Jan 5, 2009

Welcome to the Year of the Ox

After being up all night on New Year's Eve I boarded a train home to Narita on the morning of the first. It was a mere six hours into the Year of the Ox and car was already crowded. The vehicle only proceeded to get more crowded as the thing went on down the line, accruing bleary-eyed commuters making their way to my suburb.

They were going, of course, to Narita-San, the gigantic temple about a kilometer away from where I'm sitting right now. As one of the largest Buddhist temples in Japan, it is very well-trafficked in January, filling my town with people eager to receive New Year's blessings, get their fortune told, and to go through the rituals surrounding another trip around the sun.

When I got off the train, the normal recorded announcement as to how to get to the airport had been replaced with one welcoming everyone to Narita-San. The crowd got off as one at the station, and all jostled against all. I went back to my apartment, and recovered from the previous night's revelry. A few hours later I got up and joined the crowds. In the dark, the masses had thinned a bit, but were still considerable. A few pictures:

A hawker near the entrance to the temple, yelling out to the crowd about hot hazelnuts and sweet sake. Hazelnuts I've liked for some time, but I tried amazaki, the sweet New Year's variety for the first time yesterday while strolling with a friend. It's much thicker than the normal sort of sake, and somewhat on the lumpy side. Served hot, it makes for an excellent winter drink.

I am a bit unclear as to what, exactly, these things are. I've seen them in several places before, and given that many of them had the kanji for "luck" on them I'd assume that they were some sort of charm or something. Others simply said "Narita-san" on them, and a few bore the kanji for "construction," something that I couldn't really figure out. This was just one of the booths at the base of the temple were all manner of charms, objects, and trinkets were being sold. Not all of them were of traditional or religious nature- there were a number of ball-tossing and air gun games set up as well, which gave the whole place a carnival atmosphere.

The main building of the temple.

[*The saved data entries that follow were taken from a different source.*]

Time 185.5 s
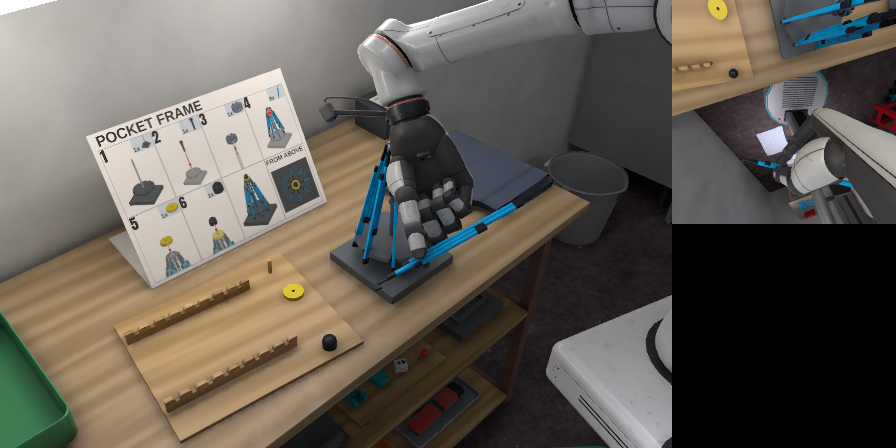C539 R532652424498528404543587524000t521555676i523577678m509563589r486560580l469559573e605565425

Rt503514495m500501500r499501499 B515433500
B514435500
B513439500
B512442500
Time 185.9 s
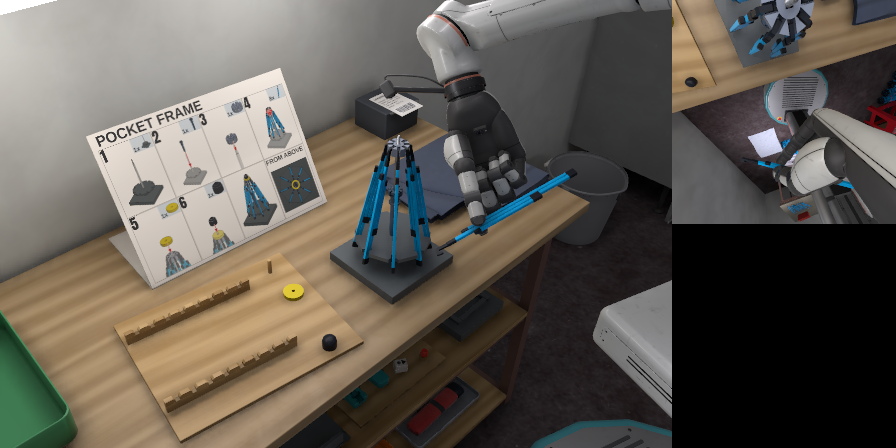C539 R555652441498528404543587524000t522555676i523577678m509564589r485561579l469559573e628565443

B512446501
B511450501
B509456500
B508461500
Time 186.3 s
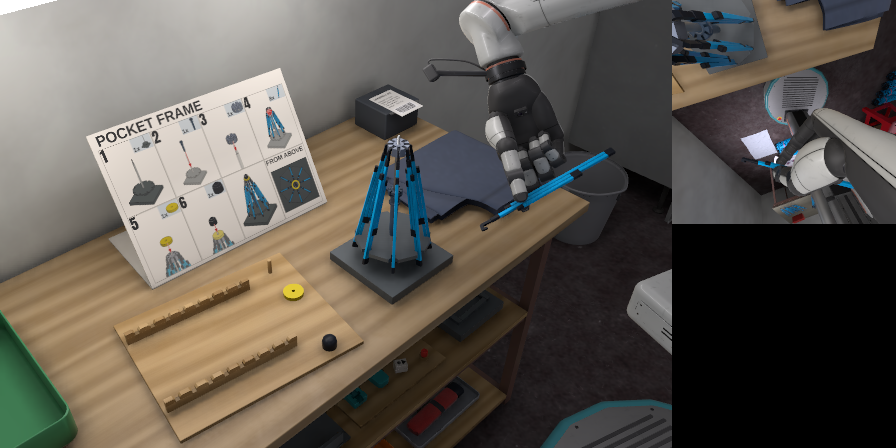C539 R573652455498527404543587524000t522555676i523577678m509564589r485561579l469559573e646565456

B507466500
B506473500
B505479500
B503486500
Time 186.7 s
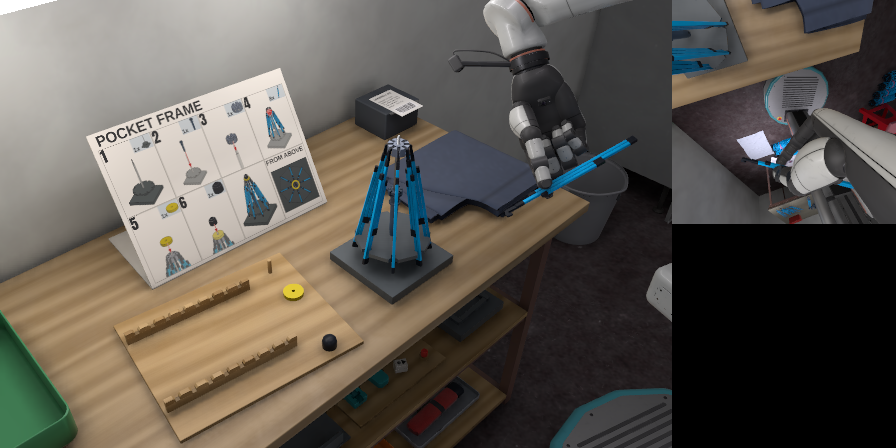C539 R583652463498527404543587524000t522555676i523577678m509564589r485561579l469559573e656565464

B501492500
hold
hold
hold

I've been here a number of times, but mostly at night when it's completely empty, so it was a bit curious seeing the whole place filled with people. Another thing that was new for me, though, was that the main sanctuary was open. I'd only been into the antechamber from which one can view the inner room from behind a glass partition, I'd never gone in the main room of the temple. It was open, though, and filled with people so I thought "What the hell. Why not." So, I took of my shoes and went in.

At first I was a bit self-conscious about it. I was, after all, a foreigner who was not culturally or religiously affiliated with the place. I was also the only foreigner inside the sanctuary, and wondered if I was unconsciously doing something improper or disrespectful. However, I was able to beat such misgivings into submission and sat on the floor and took in the atmosphere of the place. People were sitting silently before the altar which was laden with candles. Incense burned in a few braziers and behind me several people were tossing five yen coins into the offering box and clapping as they made prayers for the New Year.

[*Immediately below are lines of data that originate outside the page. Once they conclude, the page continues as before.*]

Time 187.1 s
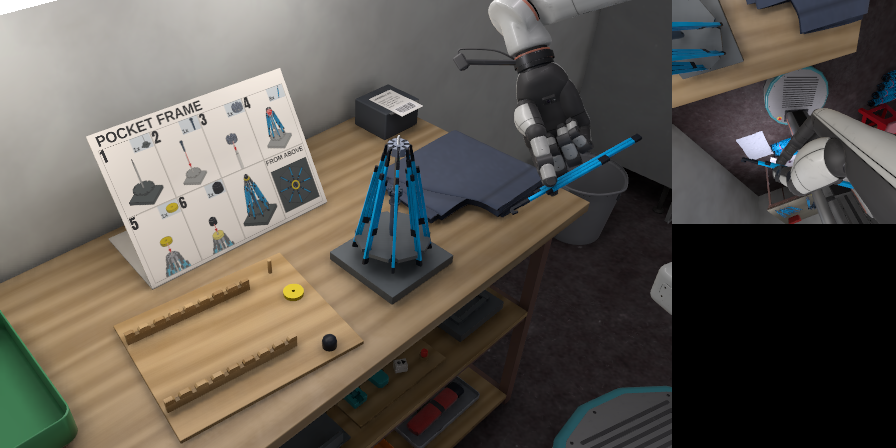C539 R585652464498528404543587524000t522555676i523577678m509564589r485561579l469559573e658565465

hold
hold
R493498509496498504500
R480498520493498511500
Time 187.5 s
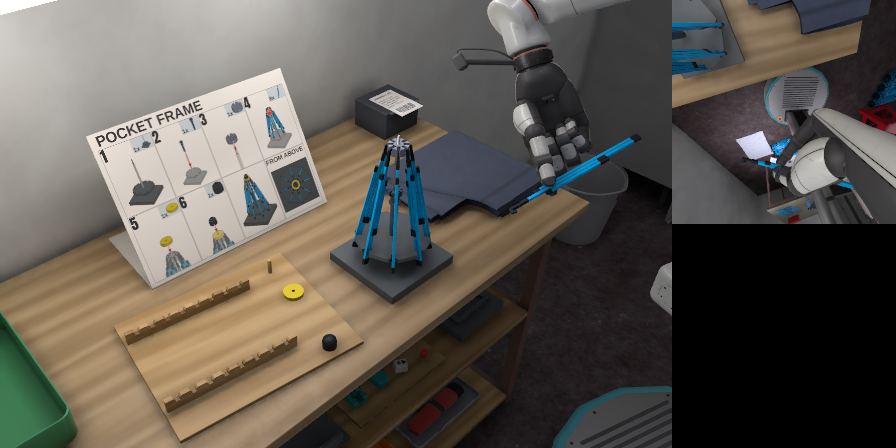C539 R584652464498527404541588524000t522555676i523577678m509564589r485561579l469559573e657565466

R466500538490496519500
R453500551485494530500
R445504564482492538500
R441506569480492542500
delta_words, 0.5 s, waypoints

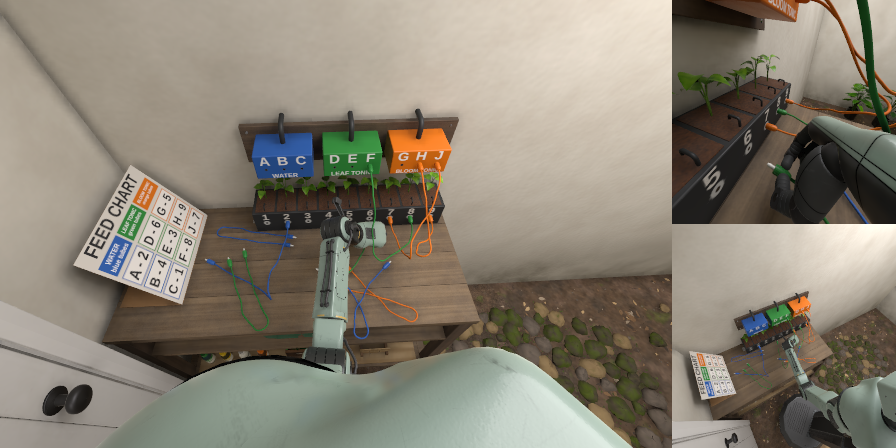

I stayed there for about half an hour, and did my best to meditate in my own unsupernatural way. Since reading a few sutras, I've actually come to respect Siddhartha Guatauma as a philosopher in much the same way that I've respect, say, Socrates- smart guy, brilliant for his era, and wrong about 30% of the time. But, that's another blog post.

After walking through the temple complex a bit I went back to Narita's main street, and the eel guys were out. Eel, for some reason, is the regional specialty of Narita, because here in Japan absolutely everything has to have a regional specialty. At this particular restaurant, the eel preparation is something of a street performance, and a bloody and smoky one at that. At a table on the street, two guys were grabbing live eels from a bucket of water, driving nails through their heads, and then splitting them open and pulling out their spines and guts in front of appreciative onlookers. Quite captivating to watch actually. The eels are grilled and served right there, at the apogee of freshness.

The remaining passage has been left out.